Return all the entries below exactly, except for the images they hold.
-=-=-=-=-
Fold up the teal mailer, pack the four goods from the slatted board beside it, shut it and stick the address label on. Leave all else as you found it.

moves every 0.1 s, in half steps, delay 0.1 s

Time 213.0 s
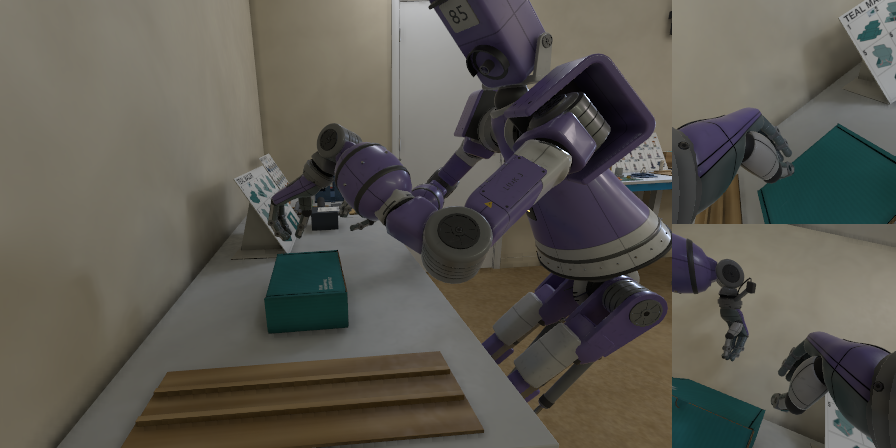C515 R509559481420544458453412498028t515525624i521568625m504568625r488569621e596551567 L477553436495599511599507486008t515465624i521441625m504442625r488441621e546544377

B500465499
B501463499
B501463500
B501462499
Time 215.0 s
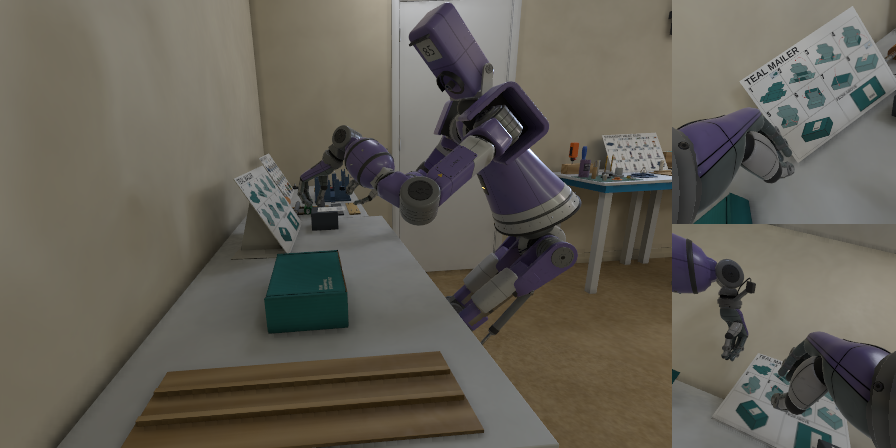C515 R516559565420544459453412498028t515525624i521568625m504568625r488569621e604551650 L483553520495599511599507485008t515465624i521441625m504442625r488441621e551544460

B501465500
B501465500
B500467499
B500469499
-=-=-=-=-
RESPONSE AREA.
Fold up the teal mailer, pack the four goods from the slatted board beside it, shut it and stick the address label on. Leave all else as you found it.

moves every 0.1 s, in half steps, delay 0.1 s

Time 213.0 s
C515 R509559481420544458453412498028t515525624i521568625m504568625r488569621e596551567 L477553436495599511599507486008t515465624i521441625m504442625r488441621e546544377

B500465499
B501463499
B501463500
B501462499
Time 215.0 s
C515 R516559565420544459453412498028t515525624i521568625m504568625r488569621e604551650 L483553520495599511599507485008t515465624i521441625m504442625r488441621e551544460

B501465500
B501465500
B500467499
B500469499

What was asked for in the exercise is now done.